Много позже жена обнаруживает мыльницу в пиджаке и показывает мне записку: что это значит? Текст оказался таким: «Толя, Толя, Толя, Толя. Прошу: Анечка, Лиля, книга в «Совписе». Я совершенно спокоен. Валя». Содержание записки, как видите, тривиально. Имя старшего брата повторено мною почему-то четырежды, однако эта подробность интересна только психоаналитику. Но «я совершенно спокоен» нуждается в комментариях, и они будут позже, когда исчерпается инцидент. По­мню, тогда же отрешенно сидя в кресле, я пытался понять, почему так быстро сдался страху, который, пройдя через каждую клеточку моего тела, оказался как бы вне моего сознания. И тогда же задумался: из-за чего приговоренные к смерти люди сами подставляют палачам шеи для веревки, роют себе могилы перед расстрелом, покорно ждут выстрела в затылок, плетутся через узкие ворота к печам для кремации? Почему не упираются, не вопят, не цепляются руками за что попало? Странный психологический феномен. Они рано смирились с неизбежностью смер­ти? Кто-то из древних (полководец или философ?) заметил, что обречен­ными надо считать не тех, кто разучился побеждать, а тех, кто утратил способность к сопротивлению (может, это и не древний заметил, и не совсем так, как по памяти изложил, но и эта мысль не кажется мне глу­пой).

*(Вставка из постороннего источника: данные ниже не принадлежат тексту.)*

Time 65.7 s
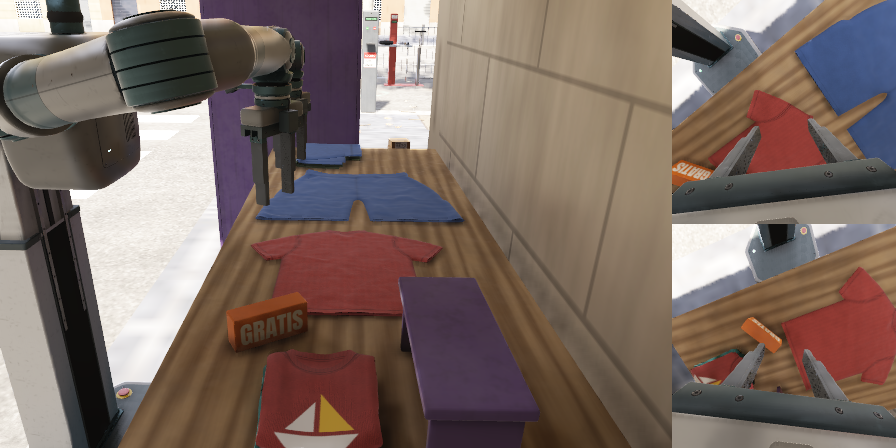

Сегодня, мысленно восстанавливая те мгновения, не слышу того, что мог бы запомнить навсегда: ни криков или безумства пассажиров, ни собственной истерики. Странно все это, очень странно: в салоне царила тишина, хотя было всеобщее и безусловное ожидание гибели; говорю, по крайней мере, о себе, и мне не стыдно сейчас признаться в пережитом страхе. Но внешне никто из нас не посмел тогда «играть» другим свою трусость: наверное, потому, что «я» обычно слабее «мы», толпой мы сохранили шанс не потерять лица, которое наверняка теря­ли, оказавшись в одиночестве.

К реальности меня возвращает знакомый звук, принятый, как рацией, самым чувствительным моим органом (извините) —задом: «Пок!» Неуже­ли командир выпустил шасси? Неужели рискнет садиться на одну ногу?! Я не ахти какой авиатор (просто липовый), могу запутаться в терминах, но здравый смысл помогает мысленно нарисовать близкую к реальности картину. Если действительно садиться на одну ногу, надо правую «боль­ную» слегка оторвать от бетонки, чтобы она не воткнулась в нее, и для этого чуть-чуть задрать вверх правое крыло, помня при этом, что авто­матически опускается и левое, и надо следить, чтобы оно, не дай бог, не коснулось бетонки. Вспомните, перефразируя: «Мы летим на честном слове и на одной ноге...» В противном случае — кульбит, взрыв, огонь. Гибель.

Ни на что не гляжу: ни в иллюминатор, ни на пассажиров. Превраща­юсь в оголенный, как провод под напряжением, нерв, ощущающий каж­дое прикосновение самолета уже не к чему-то материальному, а к мис­тическому, воображенному. Понимаю, что работа пилотов будет смер­тельно опасным цирковым трюком, операцией на открытом сердце и без наркоза: мастерство должно быть ювелирно выверенным.